Поэтому, когда однажды Рику Вагониру позвонил один из его однокашников по Гарвардской школе бизнеса и спросил, не хочет ли GM приобрести компанию Segway, изобретателя самобалансирующегося электросамоката, Рик заинтересовался в достаточной степени, чтобы позвонить мне и спросить моего мнения. «Нам незачем покупать компанию, выпускающую самоходную тележку, на которой ты едешь стоя, в шлеме, и выглядишь при этом как ботаник, – сказал я. – Но, может быть, мы найдем ей другое применение».

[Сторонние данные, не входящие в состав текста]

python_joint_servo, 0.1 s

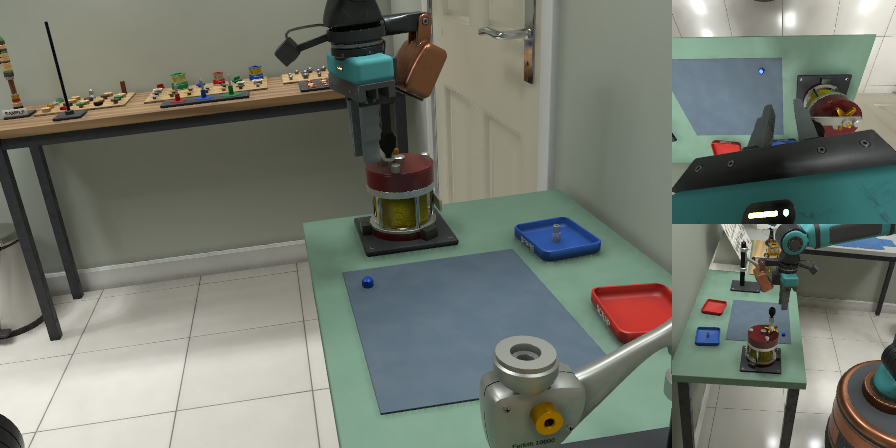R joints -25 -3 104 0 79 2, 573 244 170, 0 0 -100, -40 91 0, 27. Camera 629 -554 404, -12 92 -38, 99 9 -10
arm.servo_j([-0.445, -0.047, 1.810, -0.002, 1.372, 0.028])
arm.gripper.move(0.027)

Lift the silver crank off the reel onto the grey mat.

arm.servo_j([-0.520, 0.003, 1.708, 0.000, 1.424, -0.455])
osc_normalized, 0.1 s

Я, как и большинство людей, интересующихся личным транспортом, уже в течение некоторого времени наблюдал за Segway. Автор изобретения Дин Кеймен и его инвесторы вызвали к себе значительный интерес еще до того, как в 2001 году продемонстрировали новое транспортное средство, которому по классической моде тех лет технического бума дали собственное имя – Ginger – и на которое имели замечательные амбициозные планы. Джон Дерр, венчурный капиталист Кремниевой долины, сравнивал Segway по важности с интернетом, а Стив Джобс предсказывал новинке большее влияние, чем у PC. Кеймен сам верил, что Segway станет «для автомобиля тем же, чем автомобиль был для лошади и повозки». Кеймен привлек мое внимание, когда стал развивать те же тезисы, что и я: «Автомобили хороши для больших расстояний, – говорил он в интервью журналу Time, – но нет никакого смысла всем использовать по куску металла весом в 4000 фунтов, чтобы перемещать по городу свое тело, весящее 150».

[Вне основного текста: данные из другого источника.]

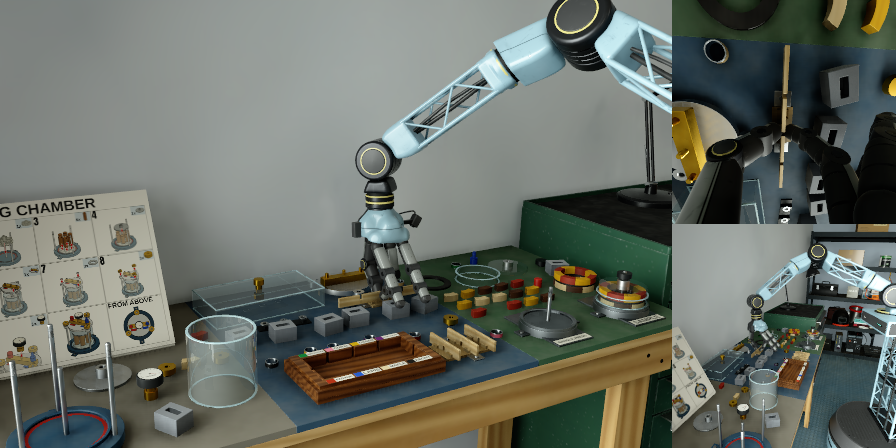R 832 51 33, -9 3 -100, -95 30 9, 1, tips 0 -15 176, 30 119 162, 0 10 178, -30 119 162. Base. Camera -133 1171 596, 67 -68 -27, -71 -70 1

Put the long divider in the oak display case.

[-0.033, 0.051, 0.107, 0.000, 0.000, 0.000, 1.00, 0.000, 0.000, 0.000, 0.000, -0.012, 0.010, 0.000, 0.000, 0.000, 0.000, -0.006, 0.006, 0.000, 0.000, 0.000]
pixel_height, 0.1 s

Прошло шесть лет с запуска Segway, и они показали со всей очевидностью, что планы Дина Кеймена намного превосходили его возможности. Segway использовал часть венчурного капитала, по слухам, составлявшего 90 млн долл., на строительство завода площадью в 77 000 квадратных футов. Как говорили, он мог бы выпускать 40 000 самокатов в месяц. Кеймен поставил перед собой цель продать 50 000 Segway в течение первого года; ему не удалось продать столько на момент нашей первой встречи в 2007 году. Несмотря на неудачу, компания продолжала представлять для меня интерес. Направление их мысли в области индивидуальной мобильности вызывало у меня уважение. GM и Segway подходили к решению проблемы перемещения с двух разных сторон. Мы были известны своими огромными внедорожниками, способными быстро доставить из одного конца страны в другой целую семью, а также ее багаж. Segway получил известность благодаря небольшому приспособлению, предназначенному для перемещения одного человека на расстояние в несколько кварталов внутри многолюдного центра города. Интуиция мне подсказывала, что вместе мы могли бы создать продукт, занимающий нишу где-то посередине.